Melalui PP Nomor 56/2021, pemerintah menetapkan 14 sektor usaha atau kegiatan komersial wajib membayar royalti jika dalam operasional bisnisnya memutar lagu atau musik.
Sebanyak 14 sektor usaha maupun kegiatan yang wajib membayar royalti atas musik atau memutar lagu saat beroperasi diatur dalam pasal 3 ayat 2, yaitu:
Seminar dan konferensi komersial; restoran termasuk kafe, pub, bar, bistro, kelab malam, dan diskotek; konser musik; pesawat udara, bus, kereta api, dan kapal laut; pameran dan bazar; bioskop; nada tunggu telepon; pertokoan.
Selanjutnya bank dan kantor; pusat rekreasi; lembaga penyiaran televisi; lembaga penyiaran radio; hotel termasuk kamar hotel, dan fasilitas hotel; terakhir usaha karaoke.
https://maymovie98.com/movies/fate-stay-night-heavens-feel-ii-lost-butterfly/
Benarkah Banyak Proyek Mangkrak di Era Erick Thohir?
Eks Sekretaris Kementerian BUMN Said Didu menyebut Menteri BUMN Erick Thohir akan mewarisi proyek-proyek mangkrak. Sebab, sejumlah proyek infrastruktur yang tidak layak secara ekonomi rampung di tahun 2021.
Proyek-proyek yang sudah jadi tersebut menanggung tiga beban sekaligus yakni beban operasional, beban bayar utang dan beban penyusutan.

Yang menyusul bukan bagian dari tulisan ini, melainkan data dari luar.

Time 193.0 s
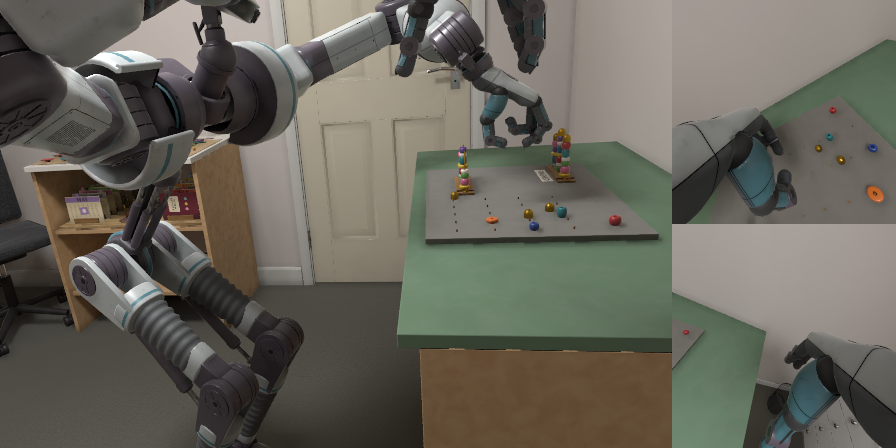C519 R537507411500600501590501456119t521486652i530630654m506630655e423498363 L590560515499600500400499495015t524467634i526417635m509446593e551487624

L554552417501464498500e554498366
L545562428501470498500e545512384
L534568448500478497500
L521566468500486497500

"Saya paham betul, dan ini sebenarnya itu istilahnya Bung Arya kalau sudah hadir, Bung Arya dan Pak Erick Thohir panen proyek mangkrak," katanya dalam diskusi Narasi Institute, Jumat (8/4/2021).
Said Didu pun menjelaskan penyebab kinerja BUMN karya tertekan. Dia bilang, salah satunya disebabkan karena BUMN menggarap proyek-proyek yang tidak layak secara ekonomi.
Menurutnya, sesuai UU BUMN apabila pemerintah memberikan penugasan kepada BUMN dan tidak layak secara ekonomi maka pemerintah harus menanggung biayanya ditambah margin. Pemerintah telah bekerja dengan baik karena memberikan penyertaan modal negara (PMN) pada 2016-2017.
Namun, setelah itu PMN tidak diberikan sehingga BUMN pun melanjutkan pekerjaan dengan mencari utang.
"Kalau utang saya yakin betul karena margin, net margin rata-rata jasa konstruksi 4% net marginnya maka kalau mengambil utang yang bunganya 11-12% maka dipastikan akan rugi karena net marginnya rendah sekali," katanya.
Said Didu memperkirakan proyek-proyek tersebut mangkrak karena tidak mendapat PMN.
"Karena saya sudah perkirakan 2018-2019 bahwa kalau tidak ada PMN maka 2021 pasti proyek-proyek tersebut mangkrak," katanya.